Oil Sands Pollution Draws Calls for Moratorium

Just a reminder of what South Dakota's buying into as we allow TransCanada to plow pipelines across out fair state: the tar sands oil the Keystone pipelines will carry is dirtier than conventional oil, so much so that communities hundreds of kilometers upstream from tar sands projects are worried their water is already being polluted. The Northwest Territories Association of Communities just passed a resolution calling for a moratorium on tar sands development until the Canadian federal and provincial governments can work out better protections for water quality.

Among the reasons for concern:
  1. An Alberta Health Services study released last February found more instances of cancer than expected in Fort Chipewyan, a community on Athabasca Lake, 260 kilometers downstream from tar sands development. As the CMAJ points out, the study doesn't establish a causal link to any environmental factors, but if I found 30% more cancer in my neighborhood, I'd be looking around for some sort of pollution.
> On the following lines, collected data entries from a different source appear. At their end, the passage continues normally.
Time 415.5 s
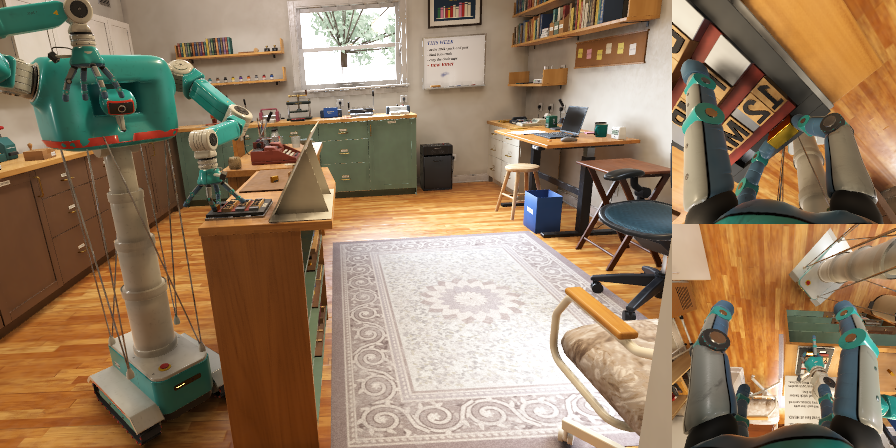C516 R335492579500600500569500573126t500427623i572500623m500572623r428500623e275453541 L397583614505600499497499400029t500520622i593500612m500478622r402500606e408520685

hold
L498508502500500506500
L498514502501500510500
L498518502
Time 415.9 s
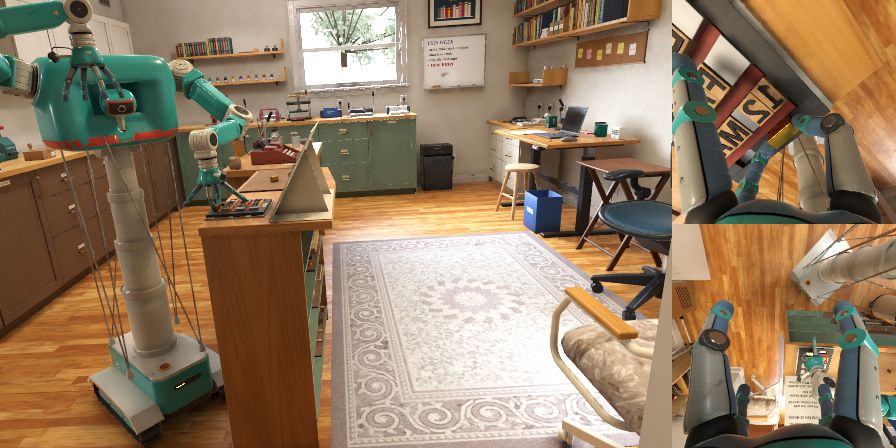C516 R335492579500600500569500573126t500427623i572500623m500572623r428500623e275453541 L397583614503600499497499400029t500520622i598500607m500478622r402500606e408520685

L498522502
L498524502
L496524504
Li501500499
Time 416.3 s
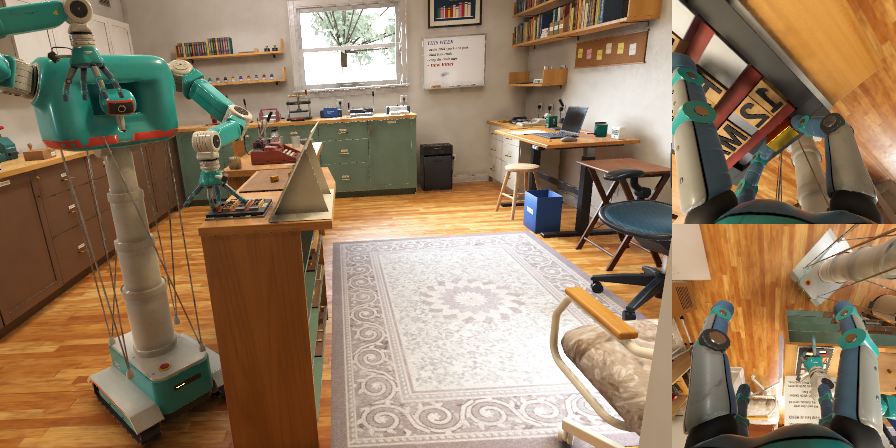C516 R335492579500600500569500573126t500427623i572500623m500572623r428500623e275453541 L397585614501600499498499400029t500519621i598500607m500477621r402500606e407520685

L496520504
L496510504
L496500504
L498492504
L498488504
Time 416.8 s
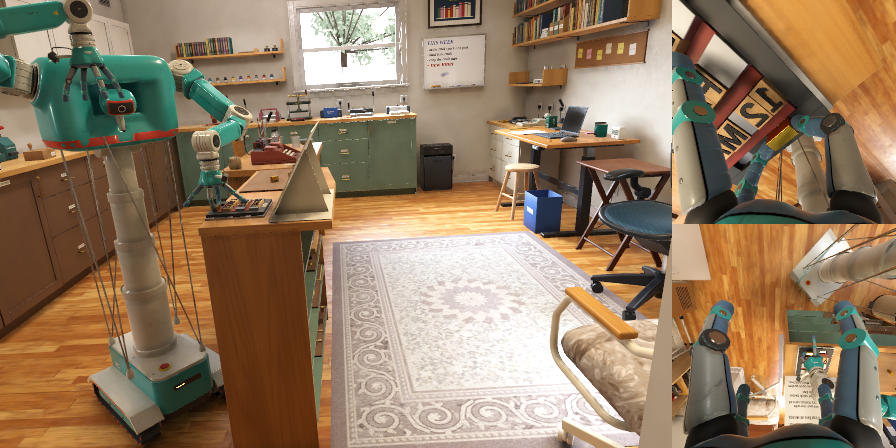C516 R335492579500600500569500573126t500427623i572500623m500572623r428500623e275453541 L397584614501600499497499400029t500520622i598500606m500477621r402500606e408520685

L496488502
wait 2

  2. The Globe and Mail reports that some Fort Chipewyan residents have stopped eating fish and drinking water from the Athabasca River after catching fish with unusual lesions. Eewww.
  3. Folks downstream are also worried about pollution from leaking tailings ponds. Those ponds are already killing ducks, as reported here last May, and they could kill as many as 160 million migratory birds over the next three decades of development. According to Andrew Nikiforuk, author of Tar Sands: Dirty Oil and the Future of a Continent, the tar sands tailings ponds currently rise 300 feet above ground and cover 80 square miles of what used ot be forest and wetland. Currently that's about 190 billion gallons of sludge chock full of poisonous chemicals. That's enough to cover 912 square miles a foot deep in muck (Lake County is 575 square miles). If I had nothing but leaky dikes between my water supply and that much toxic waste, I'd be nervous, too.
Notice that the NWT communities aren't asking for the tar sands to shut down. Folks in Yellowknife rely on fossil fuels to survive as much as anyone else in Canada. They're just asking that Canada's government and oil companies do more to ensure the safety of their drinking water, which, last I checked, is more essential to survival than oil.